The cash reserves of the federal government are running low as the powers-that-be continue to negotiate an increase to the statutory debt limit. It is generally viewed as unimaginable that the historically meaningless debt ceiling won’t be raised as it has been 78 times since 1960. Accordingly, financial markets have largely shrugged off the drama. Nevertheless, the nation’s growing fiscal imbalances will ultimately require more than a fig leaf of attention, potentially sooner rather than later since the pandemic increased the federal debt held by the public to around 100% of GDP. 

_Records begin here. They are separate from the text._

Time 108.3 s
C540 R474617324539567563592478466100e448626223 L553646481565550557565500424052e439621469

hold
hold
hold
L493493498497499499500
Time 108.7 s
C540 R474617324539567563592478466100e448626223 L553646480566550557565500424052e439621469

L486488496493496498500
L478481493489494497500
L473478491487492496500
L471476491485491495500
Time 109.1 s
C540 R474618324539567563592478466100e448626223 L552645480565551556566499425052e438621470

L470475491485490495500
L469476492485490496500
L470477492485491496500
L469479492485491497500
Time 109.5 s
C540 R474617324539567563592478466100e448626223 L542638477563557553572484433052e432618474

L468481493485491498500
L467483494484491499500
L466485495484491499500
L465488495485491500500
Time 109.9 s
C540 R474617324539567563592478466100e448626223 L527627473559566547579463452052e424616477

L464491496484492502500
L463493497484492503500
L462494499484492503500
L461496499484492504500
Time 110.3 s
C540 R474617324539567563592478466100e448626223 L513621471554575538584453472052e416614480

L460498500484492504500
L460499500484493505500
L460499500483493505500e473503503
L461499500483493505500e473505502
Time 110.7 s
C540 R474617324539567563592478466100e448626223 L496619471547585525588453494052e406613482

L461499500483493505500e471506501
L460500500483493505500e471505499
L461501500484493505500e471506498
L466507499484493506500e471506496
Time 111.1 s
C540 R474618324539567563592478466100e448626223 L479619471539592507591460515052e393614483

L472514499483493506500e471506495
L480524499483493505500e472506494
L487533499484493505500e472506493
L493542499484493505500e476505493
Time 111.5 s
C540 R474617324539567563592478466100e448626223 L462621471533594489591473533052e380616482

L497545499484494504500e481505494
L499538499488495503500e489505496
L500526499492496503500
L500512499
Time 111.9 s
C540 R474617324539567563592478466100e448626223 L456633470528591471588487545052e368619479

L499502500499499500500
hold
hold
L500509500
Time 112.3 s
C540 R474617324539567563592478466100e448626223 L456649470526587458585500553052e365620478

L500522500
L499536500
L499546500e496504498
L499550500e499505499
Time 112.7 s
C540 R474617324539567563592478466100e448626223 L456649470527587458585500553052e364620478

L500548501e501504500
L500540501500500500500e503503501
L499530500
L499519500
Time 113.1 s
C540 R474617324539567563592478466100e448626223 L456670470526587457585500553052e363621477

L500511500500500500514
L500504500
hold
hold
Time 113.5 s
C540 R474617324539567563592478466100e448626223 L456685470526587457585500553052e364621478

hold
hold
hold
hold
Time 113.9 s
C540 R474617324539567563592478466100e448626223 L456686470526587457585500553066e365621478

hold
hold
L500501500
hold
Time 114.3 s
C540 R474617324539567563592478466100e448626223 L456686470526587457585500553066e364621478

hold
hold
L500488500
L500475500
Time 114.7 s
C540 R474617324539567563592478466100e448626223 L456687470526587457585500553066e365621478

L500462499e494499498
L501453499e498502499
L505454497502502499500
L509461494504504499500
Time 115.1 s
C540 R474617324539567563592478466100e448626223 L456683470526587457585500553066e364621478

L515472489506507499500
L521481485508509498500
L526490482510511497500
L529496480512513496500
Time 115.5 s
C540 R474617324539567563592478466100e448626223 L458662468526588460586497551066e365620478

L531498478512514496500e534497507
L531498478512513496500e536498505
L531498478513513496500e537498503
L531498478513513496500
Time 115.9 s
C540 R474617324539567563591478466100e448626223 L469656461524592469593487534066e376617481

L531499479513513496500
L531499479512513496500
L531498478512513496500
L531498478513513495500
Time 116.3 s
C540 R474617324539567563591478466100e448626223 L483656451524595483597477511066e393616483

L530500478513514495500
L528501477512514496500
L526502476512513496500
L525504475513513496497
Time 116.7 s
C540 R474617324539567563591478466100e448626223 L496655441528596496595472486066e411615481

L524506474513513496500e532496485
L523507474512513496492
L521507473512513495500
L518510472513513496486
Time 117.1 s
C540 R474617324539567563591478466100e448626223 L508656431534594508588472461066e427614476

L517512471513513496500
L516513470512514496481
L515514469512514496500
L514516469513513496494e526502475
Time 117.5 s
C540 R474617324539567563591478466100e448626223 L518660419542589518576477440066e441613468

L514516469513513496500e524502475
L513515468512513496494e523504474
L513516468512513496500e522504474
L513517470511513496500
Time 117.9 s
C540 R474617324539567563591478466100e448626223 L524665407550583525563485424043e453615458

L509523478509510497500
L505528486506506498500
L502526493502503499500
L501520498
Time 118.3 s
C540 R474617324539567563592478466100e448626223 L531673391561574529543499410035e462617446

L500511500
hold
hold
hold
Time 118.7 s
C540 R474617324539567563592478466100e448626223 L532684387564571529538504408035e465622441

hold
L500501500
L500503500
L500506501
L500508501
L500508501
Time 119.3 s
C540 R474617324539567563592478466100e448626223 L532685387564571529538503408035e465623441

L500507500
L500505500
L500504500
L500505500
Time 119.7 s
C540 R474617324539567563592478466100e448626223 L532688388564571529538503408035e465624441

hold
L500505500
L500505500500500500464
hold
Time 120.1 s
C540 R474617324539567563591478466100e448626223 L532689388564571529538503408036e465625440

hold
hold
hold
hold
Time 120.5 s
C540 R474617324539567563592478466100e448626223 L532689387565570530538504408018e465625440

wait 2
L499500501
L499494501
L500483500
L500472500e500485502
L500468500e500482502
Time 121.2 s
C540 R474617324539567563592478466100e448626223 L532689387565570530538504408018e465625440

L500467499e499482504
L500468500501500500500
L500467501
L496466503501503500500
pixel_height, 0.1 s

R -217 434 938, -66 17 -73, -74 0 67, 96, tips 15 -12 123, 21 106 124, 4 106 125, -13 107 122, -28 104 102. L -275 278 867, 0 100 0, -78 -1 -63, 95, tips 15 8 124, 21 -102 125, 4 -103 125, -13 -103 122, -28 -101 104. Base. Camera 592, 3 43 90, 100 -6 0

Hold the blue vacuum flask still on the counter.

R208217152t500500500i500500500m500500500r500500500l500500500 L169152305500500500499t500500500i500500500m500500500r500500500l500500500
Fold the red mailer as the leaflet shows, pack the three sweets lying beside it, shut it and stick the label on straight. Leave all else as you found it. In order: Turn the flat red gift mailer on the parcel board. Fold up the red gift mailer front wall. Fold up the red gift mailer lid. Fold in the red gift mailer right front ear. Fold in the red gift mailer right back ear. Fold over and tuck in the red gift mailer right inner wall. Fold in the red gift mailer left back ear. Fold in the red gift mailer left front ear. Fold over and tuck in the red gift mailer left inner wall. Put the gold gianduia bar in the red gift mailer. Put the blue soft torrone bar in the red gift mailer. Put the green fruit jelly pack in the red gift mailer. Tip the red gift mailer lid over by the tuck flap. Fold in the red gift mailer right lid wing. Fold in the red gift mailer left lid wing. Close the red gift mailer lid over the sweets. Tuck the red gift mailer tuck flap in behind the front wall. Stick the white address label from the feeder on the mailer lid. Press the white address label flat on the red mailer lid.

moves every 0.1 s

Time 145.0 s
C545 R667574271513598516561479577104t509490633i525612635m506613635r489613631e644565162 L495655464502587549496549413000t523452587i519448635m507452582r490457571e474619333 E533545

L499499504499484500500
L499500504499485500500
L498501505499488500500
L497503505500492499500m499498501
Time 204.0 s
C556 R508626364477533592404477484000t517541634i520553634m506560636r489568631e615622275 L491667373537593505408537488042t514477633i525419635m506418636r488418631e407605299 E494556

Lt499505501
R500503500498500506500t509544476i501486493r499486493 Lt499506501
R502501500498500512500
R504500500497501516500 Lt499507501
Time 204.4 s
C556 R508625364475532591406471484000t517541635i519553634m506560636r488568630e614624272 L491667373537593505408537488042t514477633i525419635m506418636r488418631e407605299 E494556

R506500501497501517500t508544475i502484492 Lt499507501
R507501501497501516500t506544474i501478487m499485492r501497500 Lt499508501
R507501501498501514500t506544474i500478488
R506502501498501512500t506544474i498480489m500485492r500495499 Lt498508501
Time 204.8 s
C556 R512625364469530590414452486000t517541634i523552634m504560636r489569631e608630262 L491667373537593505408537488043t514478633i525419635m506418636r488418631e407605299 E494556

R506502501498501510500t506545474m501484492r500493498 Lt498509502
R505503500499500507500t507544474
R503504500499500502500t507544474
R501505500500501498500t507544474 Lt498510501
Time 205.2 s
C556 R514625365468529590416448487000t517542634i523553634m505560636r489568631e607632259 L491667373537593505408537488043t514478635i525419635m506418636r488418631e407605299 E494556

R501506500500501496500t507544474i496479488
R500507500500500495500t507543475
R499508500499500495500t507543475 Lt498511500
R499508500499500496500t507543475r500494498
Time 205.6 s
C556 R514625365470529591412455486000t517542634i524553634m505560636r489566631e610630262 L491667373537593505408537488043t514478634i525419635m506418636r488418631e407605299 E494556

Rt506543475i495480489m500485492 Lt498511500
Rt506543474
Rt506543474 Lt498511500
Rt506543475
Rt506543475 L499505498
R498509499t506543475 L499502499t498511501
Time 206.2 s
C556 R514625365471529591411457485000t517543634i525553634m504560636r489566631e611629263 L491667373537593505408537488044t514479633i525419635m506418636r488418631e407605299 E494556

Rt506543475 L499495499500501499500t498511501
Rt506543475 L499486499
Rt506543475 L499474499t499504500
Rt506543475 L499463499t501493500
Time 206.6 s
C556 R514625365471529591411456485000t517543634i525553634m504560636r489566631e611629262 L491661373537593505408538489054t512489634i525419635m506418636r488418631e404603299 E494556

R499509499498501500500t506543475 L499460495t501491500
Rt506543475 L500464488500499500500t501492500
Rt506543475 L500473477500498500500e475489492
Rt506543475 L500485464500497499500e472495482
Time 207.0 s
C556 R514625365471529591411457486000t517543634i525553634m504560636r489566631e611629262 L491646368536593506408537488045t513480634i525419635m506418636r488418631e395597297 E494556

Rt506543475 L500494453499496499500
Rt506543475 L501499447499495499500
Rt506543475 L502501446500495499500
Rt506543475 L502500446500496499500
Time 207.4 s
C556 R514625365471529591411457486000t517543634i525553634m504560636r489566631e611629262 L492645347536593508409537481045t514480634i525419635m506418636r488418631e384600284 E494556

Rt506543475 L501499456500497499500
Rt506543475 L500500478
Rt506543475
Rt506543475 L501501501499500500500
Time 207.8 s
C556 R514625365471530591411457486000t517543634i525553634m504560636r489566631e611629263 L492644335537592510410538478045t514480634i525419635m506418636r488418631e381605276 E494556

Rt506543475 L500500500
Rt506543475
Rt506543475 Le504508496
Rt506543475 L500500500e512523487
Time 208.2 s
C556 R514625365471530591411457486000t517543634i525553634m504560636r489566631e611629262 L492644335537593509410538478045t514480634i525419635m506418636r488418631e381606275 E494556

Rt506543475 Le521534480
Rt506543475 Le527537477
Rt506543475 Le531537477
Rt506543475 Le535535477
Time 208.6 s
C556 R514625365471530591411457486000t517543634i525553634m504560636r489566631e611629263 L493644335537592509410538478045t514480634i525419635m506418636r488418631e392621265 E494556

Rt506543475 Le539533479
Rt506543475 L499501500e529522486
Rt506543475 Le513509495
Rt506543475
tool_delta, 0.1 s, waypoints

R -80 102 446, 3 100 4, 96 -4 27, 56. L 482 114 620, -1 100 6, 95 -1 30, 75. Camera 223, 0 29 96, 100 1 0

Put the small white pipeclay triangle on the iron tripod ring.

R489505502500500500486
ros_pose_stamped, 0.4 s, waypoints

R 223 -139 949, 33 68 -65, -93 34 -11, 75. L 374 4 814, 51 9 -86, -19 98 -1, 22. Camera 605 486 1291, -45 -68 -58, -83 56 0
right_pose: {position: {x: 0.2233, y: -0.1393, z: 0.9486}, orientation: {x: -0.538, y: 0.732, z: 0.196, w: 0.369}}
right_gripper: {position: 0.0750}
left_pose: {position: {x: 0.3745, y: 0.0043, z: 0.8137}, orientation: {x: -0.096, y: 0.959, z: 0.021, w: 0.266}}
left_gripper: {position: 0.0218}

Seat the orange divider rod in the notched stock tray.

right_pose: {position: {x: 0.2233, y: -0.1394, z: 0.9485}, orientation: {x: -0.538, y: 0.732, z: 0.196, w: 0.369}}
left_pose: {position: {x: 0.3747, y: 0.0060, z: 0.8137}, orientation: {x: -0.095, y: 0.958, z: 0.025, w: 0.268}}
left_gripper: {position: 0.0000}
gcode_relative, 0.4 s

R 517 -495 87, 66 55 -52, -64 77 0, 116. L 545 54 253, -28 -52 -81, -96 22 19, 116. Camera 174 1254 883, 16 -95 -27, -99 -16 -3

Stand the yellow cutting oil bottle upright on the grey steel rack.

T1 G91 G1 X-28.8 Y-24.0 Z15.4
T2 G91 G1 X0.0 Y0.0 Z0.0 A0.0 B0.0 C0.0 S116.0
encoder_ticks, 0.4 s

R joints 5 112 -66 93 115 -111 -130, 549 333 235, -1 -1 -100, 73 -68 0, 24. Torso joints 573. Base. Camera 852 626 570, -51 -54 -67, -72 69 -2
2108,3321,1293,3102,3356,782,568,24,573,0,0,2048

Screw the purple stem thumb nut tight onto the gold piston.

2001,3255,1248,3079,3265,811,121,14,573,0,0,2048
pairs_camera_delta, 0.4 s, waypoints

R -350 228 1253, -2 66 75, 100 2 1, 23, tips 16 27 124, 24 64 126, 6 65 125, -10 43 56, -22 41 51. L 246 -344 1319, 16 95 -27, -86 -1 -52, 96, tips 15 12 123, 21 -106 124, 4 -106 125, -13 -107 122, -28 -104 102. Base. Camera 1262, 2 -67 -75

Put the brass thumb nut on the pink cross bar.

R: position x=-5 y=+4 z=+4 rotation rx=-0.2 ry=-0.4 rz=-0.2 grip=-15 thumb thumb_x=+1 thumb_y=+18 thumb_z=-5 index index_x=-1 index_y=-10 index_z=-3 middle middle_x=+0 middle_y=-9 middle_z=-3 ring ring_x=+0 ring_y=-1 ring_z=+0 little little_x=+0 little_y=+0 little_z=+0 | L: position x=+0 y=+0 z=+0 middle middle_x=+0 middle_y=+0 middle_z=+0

Even with the pandemic in the rearview mirror, the government is still running a nearly $2 trillion deficit which equates to more than 7% of GDP. That is half of what the deficit was at its pandemic peak, but it remains historically elevated especially considering that the unemployment rate is at its lowest level in 70 years. If there is a recession in the next year, the deficit will naturally widen even more and further exacerbate the long-run fiscal challenges facing the country. 


Some combination of lower discretionary spending by Congress, higher taxes and higher inflation seems a likely result of the growing gap between federal receipts and outlays -- barring a technological miracle that dramatically lowers health care costs or accelerates economic growth, which the political class may hold out hope for as long as possible until events force them to do otherwise.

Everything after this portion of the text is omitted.